Smart Business spoke with Lane about the lessons learned from OSU’s marching band, and how to incorporate those lessons into your business.
How do you define fundamentals?
Fundamentals are the core activities that a business repeats in order to satisfy customers. It can be closing an order, making a product, or purchasing something, but there are fundamental things that your business does over and over again, everyday. The power in these comes from the number of times they are done. In the case of the band, there are 60-some odd fundamentals a band member needs to know to be successful. Examples include four different types of marching steps, how to tip a hat and how to create a horn flash. The fundamentals characterize how the band looks as a unit. By doing them consistently, the band looks like a cohesive group. By combining fundamentals in the proper sequence, enormously complex musical and visual displays can be created.

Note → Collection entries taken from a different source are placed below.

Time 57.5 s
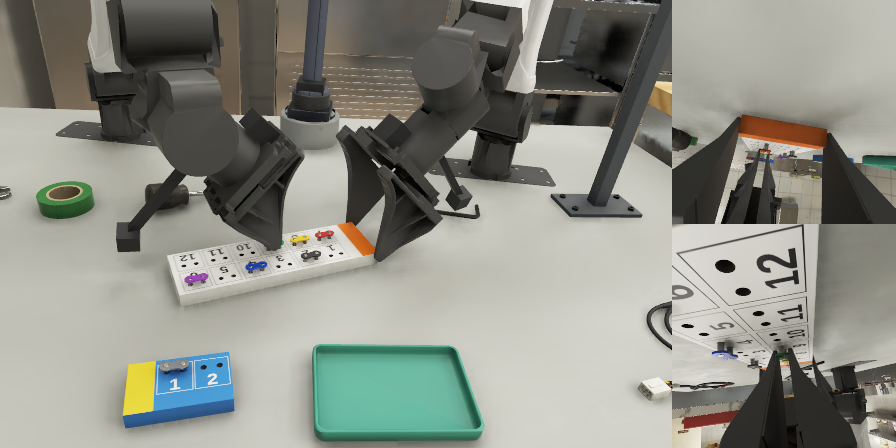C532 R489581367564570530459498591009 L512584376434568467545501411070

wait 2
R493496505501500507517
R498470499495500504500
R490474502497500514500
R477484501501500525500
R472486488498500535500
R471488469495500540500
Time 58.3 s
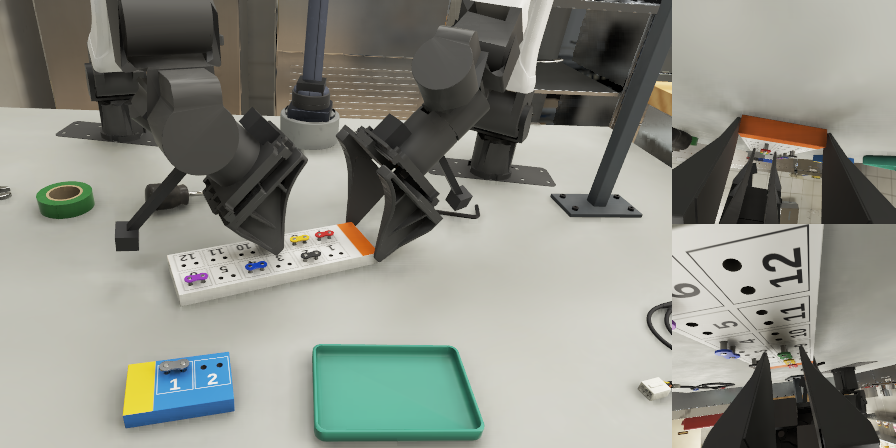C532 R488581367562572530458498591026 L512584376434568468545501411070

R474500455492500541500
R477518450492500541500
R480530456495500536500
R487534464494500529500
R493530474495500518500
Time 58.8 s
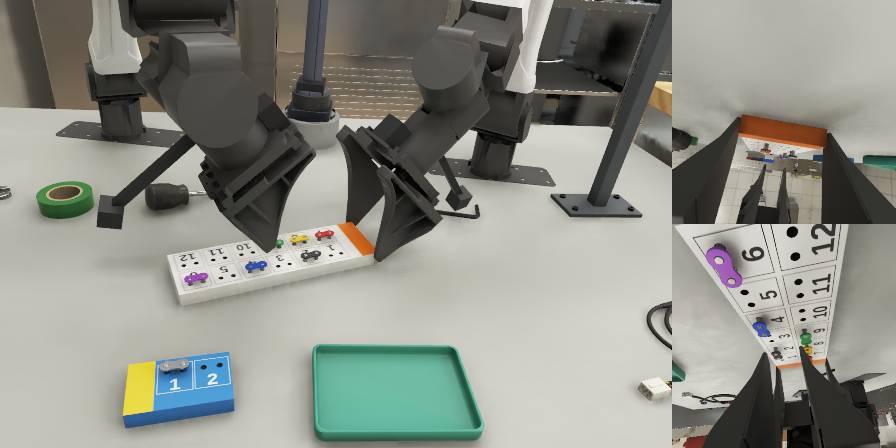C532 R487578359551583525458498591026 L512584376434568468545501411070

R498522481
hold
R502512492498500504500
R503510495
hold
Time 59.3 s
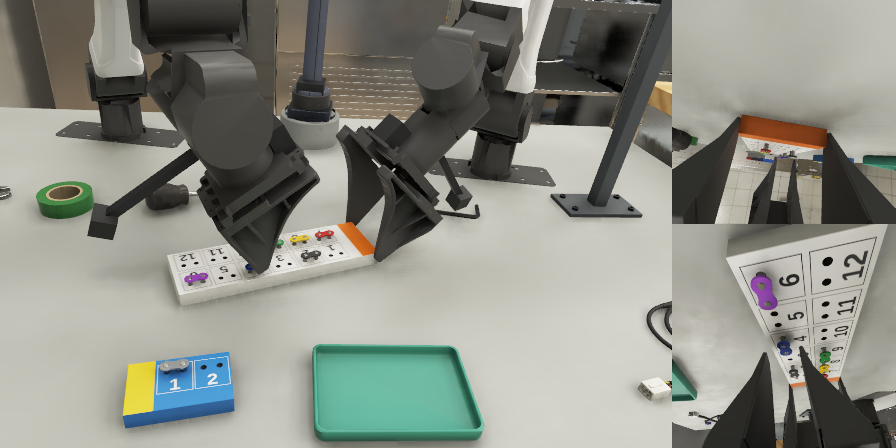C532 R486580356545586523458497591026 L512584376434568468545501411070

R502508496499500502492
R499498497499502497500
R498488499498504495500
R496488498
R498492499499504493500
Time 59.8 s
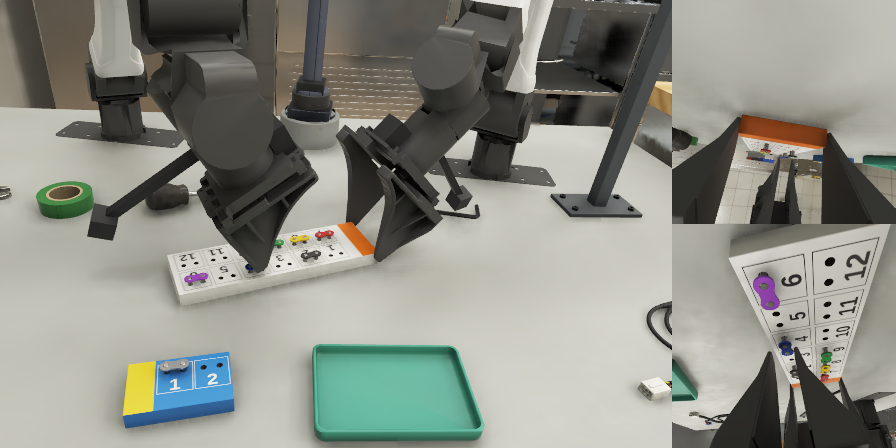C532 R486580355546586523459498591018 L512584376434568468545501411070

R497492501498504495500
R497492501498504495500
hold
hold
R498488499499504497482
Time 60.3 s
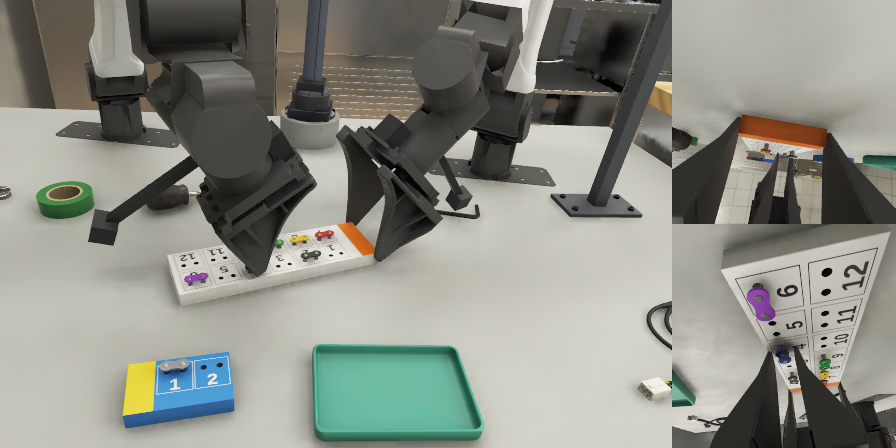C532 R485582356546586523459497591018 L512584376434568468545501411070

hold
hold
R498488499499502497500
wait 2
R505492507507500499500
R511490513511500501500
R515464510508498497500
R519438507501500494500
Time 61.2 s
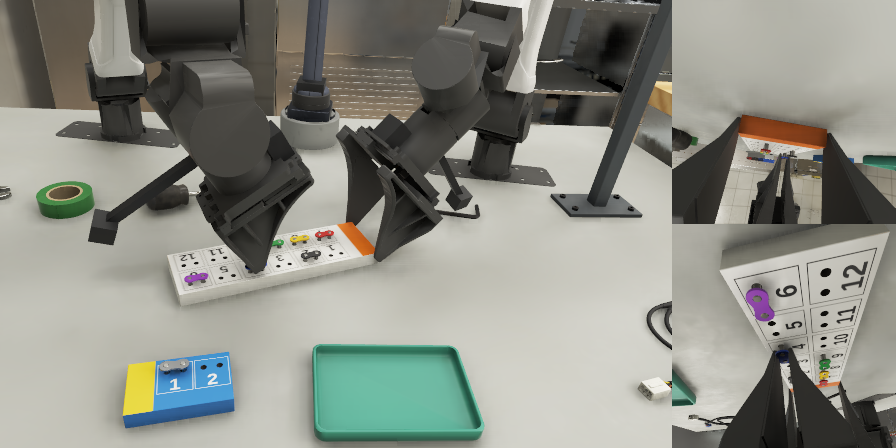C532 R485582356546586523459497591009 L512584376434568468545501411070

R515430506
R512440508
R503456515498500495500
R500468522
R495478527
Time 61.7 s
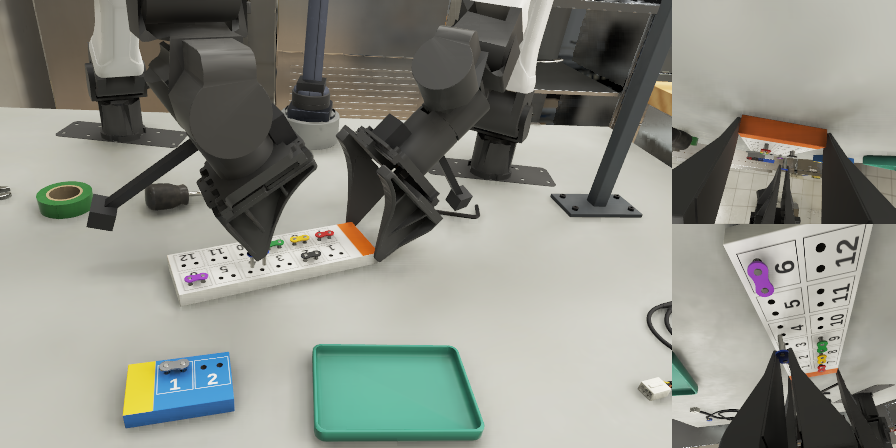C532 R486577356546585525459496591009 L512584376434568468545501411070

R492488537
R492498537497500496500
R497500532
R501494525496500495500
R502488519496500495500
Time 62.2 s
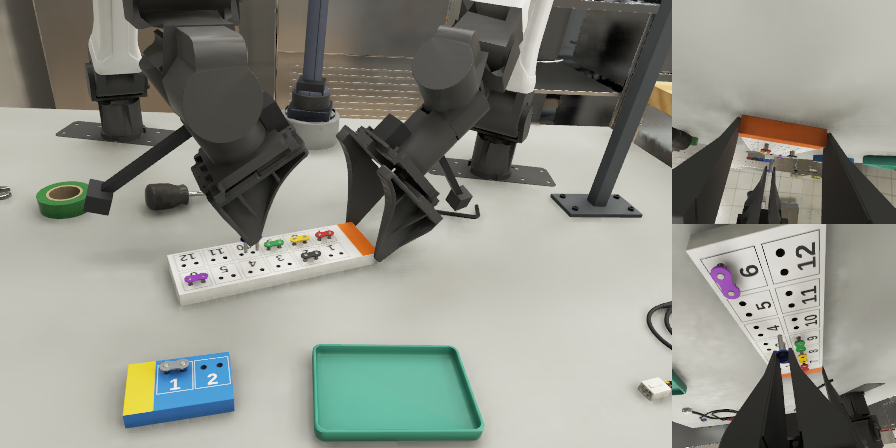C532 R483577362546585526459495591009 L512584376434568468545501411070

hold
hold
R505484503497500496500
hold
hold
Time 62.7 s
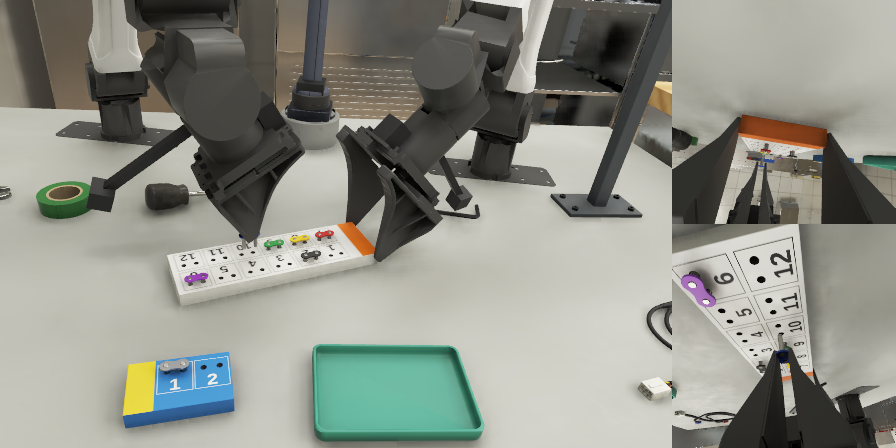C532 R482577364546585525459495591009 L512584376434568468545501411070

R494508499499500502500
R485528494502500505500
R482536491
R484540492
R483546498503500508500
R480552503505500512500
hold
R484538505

Once the fundamentals are identified, the power of their numbers comes into play. Because they are repeated so frequently, even if you improve each one just a little bit, they have a big impact on the business because they’re repeated often. Take a business that sells a high number of orders per day. If that business focuses on the sales process and reduces the amount of discounting on each customer’s order by 1 percent, on average, they have put an entire percentage point of revenue to the bottom line. Without that focus on a fundamental process like sales, results are unlikely to occur evenly across the business and they will under-achieve the potential.
What lessons can you learn about the talent life cycle?

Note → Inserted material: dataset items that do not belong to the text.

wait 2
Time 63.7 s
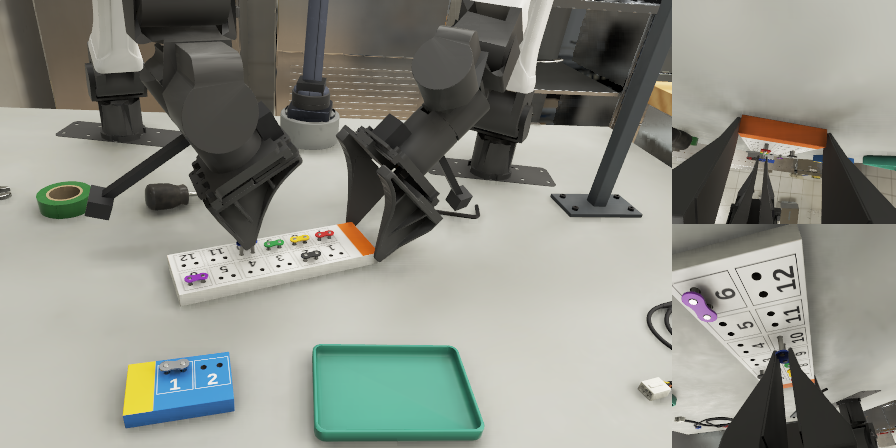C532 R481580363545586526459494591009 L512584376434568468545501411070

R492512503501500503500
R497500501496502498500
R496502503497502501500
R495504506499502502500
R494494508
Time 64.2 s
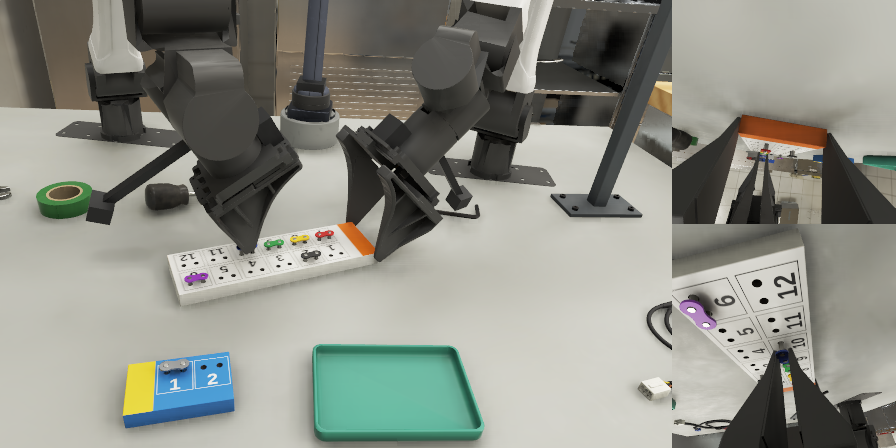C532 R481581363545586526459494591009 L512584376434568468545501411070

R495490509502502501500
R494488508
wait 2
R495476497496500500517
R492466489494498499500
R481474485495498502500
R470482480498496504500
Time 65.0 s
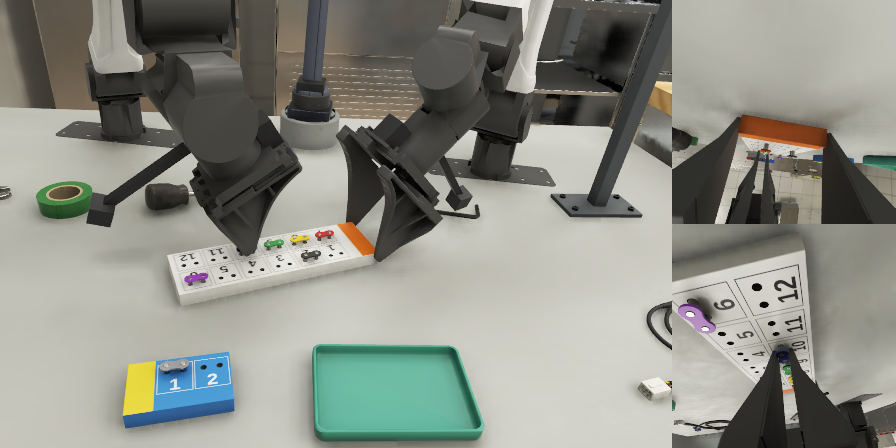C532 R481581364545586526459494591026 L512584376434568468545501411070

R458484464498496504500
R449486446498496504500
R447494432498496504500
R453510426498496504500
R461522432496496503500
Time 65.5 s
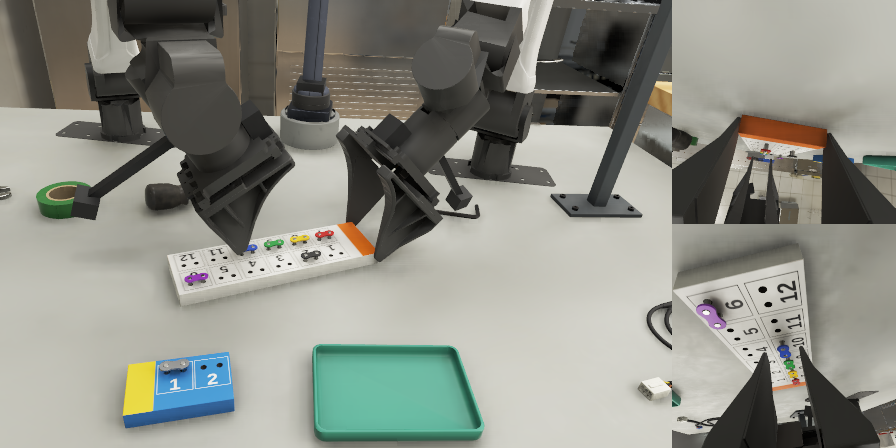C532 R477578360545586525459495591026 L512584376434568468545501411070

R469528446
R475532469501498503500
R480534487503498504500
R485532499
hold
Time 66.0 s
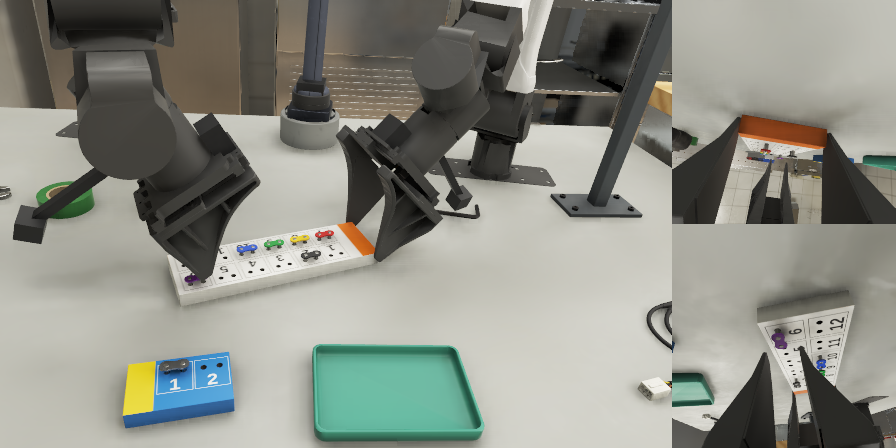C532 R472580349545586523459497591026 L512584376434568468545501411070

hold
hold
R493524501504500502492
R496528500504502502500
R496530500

The band has an interesting approach to the talent life cycle. They go out and impress young musicians from high school marching bands, but they also recruit good musicians who haven’t necessarily marched before. Musical talent is critical. Marching they can teach. There is more to this recruiting than just putting on a good show for the enthusiastic recruits though. They also need to help them understand before they commit just how difficult it is being a member of the OSU marching band. It’s a two-phase commitment process — inspiring and attracting and then getting recruits to understand the nature of the commitment.
Once they have committed, the recruits are trained and developed by students. There are directors and instructors supervising the process, but the student squad leaders run the tests to see who is the strongest. Young band members relate very well to the squad leaders who are closer to their age. They also communicate in their own terms, so there’s less lost in translation.
The last lesson from the talent life cycle is that Woods has final say on who will make the band each year. Squad leaders develop recommendations, and rankings are given, but the director makes the final decision. It helps maintain that single vision of what the band needs to be. This translates directly to the business world. Each part of the business, but particularly the talent, needs to reflect the vision of the business.